Нет, ни в картинах, ни в фресках, ни в портретах Гойи нет еще настоящего Гойи. Повторяю: если б он ничего не сделал на своем веку, кроме этих картин, фресок и портретов, он занял бы, конечно, очень еще незавидное место в истории искусства. Он принадлежал бы только к числу очень недурных, отнюдь не бесталанных художников своего века. О нем упоминали бы, не без симпатии, как об одном из второстепенных, довольно многочисленных живописцев прошлого столетия. Но он пошел выше и дальше этого. В его натуре и его произведениях есть нечто, поднимающее его над уровнем не только современных с ним художников, но многих, даже большинства, художников нашей эпохи. Он есть художник действительно исторический и национальный.
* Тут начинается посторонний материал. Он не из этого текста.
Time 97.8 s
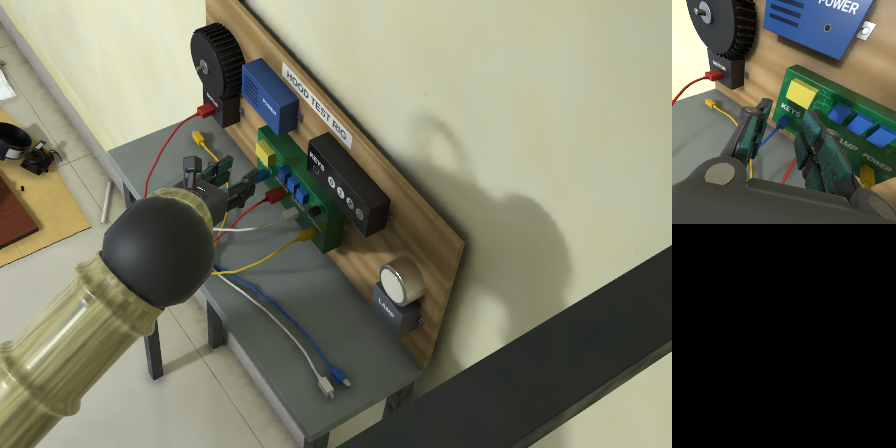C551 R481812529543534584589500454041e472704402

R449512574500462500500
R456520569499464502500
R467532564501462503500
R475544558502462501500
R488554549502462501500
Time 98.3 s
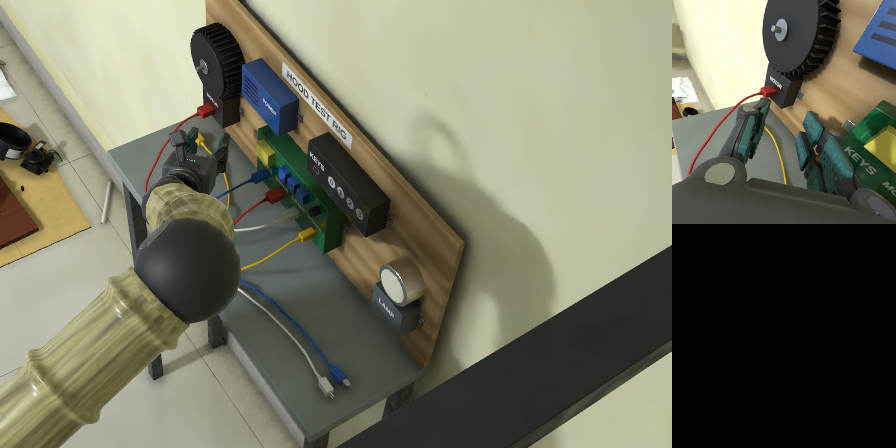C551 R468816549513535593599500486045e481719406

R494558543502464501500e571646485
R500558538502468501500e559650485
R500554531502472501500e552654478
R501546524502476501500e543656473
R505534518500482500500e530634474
Неизвестный автор биографии Гойи в мейеровом «Конверсационс-лексиконе» говорит: «Счастье Гойи, что он поехал в Италию на свой счет, а не был послан туда, и ни с кого и ни с чего там не копировал. Если бы он был послан от начальства и выполнял то, что требуется, он, может быть, и далеко бы пошел, да никогда не сделался бы автором „Капризов“. Эти слова — глубокая правда. Но только эта правда выказалась лишь тогда, когда Гойе стукнуло уже 50 лет; до этих пор его самостоятельность, его истинный характер и натура еще не просияли во всем блеске, он все-таки рисовал и писал полуфальшивый народ, посредственных ангелов, притворных святых, как десятки или, может быть, сотни его сверстников и товарищей. Его до сих пор слишком увлекала самая жизнь, он слишком захвачен был ее наслаждениями и сладкими отравами, его кипучая натура слишком била через край и все еще не угомонялась. Но в начале 50-летнего своего возраста Гойя точно переродился. Он становится вдруг каким-то иным человеком.
Гойе словно надоели прежние платонические, почти бесцветные его занятия живописью. Современная жизнь слишком больно колола его в сердце, и ему показалось чересчур мало и бедно разделываться со всеми ее невзгодами, со Есеми ее безобразиями лишь одними острыми или едкими словцами, произносимыми во дворцах и аристократических домах; ему стало мало одного праздного и безобидного подтрунивания, ему стало мало одного негодования в интимной беседе с друзьями и товарищами. Он вспомнил, что у него в руках есть сила, до тех пор праздная, — искусство, и он эту силу увел прочь от прежних пустых и притворных или безразличных задач и поворотил на то, что его с утра и до вечера жгло и мучило. Он забросил, и надолго, куда-то в угол кисти, холсты и краски, схватил лист бумаги, карандаш, медную доску, свои прежние гравировальные иглы-и вдруг превратился в настоящего, могучего, полного значения художника, каким его родила и давно растила природа. У него полились из-под карандаша те сюжеты, которыми он в самом деле жил и страдал. С этой минуты искусство становится для него тем, чем оно всегда бывает у тех художников, которым, в самом деле, есть и нужно что-то сказать: могучим и вдохновенным средством выражения.